Once the glow faded from the white stones, it was usually bedtime. Sunrise and Jack's Judge-Paladin duties came early.
And when Jack and the rest of the canyon populace were asleep, Draycos set off on his night's patrolling.
He'd been doing this since their second night in the canyon, though he hadn't yet told Jack about it. His original goal, after the first night's shuttle incident, had been to watch for further activity by Foeinatw or other possible informants.
But Foeinatw stayed out of trouble from that point on. Or at least he stayed out of Draycos's sight.

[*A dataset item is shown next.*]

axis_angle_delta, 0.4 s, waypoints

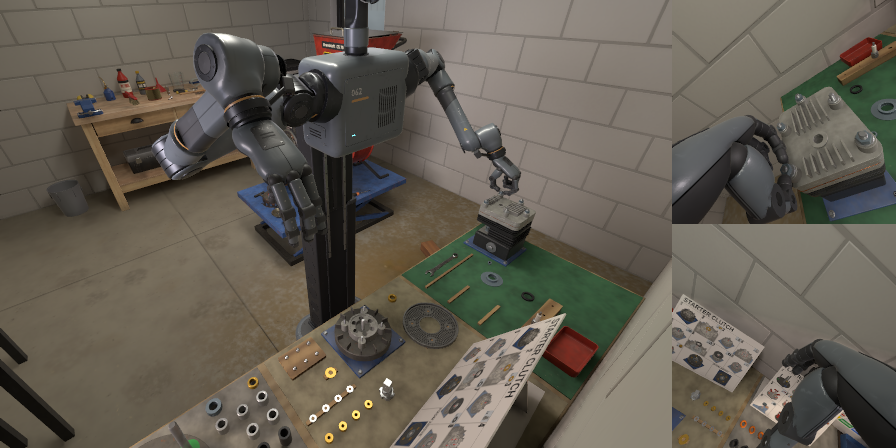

Nor, apparently, did any of the other Golvins stir once they'd retired to their homes at sundown. Not really surprising, given the long climb most of them had to reach those homes in the first place.
And so, with the canyon floor apparently deserted, after the first three nights Draycos switched from watching for trouble to looking for a way out of the canyon.
Only to find that there wasn't one.
Certainly the steep canyon walls were climbable, at least for Draycos himself. The vine mesh that covered the stone pillars didn't grow on most of the cliff faces, but there were enough cracks and claw openings in the stone itself to provide a patient K'da with a path to the surface.
But without his climbing equipment, Jack didn't have a hope of doing the same. Draycos could carry him for short distances, but as he and Jack had already concluded, there was no way he was going to climb three hundred feet of cliff with the boy on his shoulders. There was a line of small caves about fifty feet up along the eastern cliff, but they were too low to make a convenient halfway resting point. Draycos didn't climb up to examine them, but from the pathways of ivy mesh that had been set up between them and the ground, it was clear they were being used for something by the Golvins.
The ends of the canyon were no better. At the upstream end the river rose sharply into a series of impassable waterfalls, while the downstream end cut through a narrows that would be as tricky to climb as the cliffs themselves.
On the first night of his scouting Draycos spent so much time traveling back and forth across the canyon that he nearly got caught out in the open when the sky began to lighten. The second night, he made sure to watch his time, returning to Jack's apartment well before dawn.
He arrived to find the apartment brighter than when he'd left, the white stones in the wall giving off a soft glow as the reflectors above sent down the light from the larger of Semaline's two moons. Draycos slipped through the doorway fringe, and he was padding his way to the bedroom when the light subtly changed.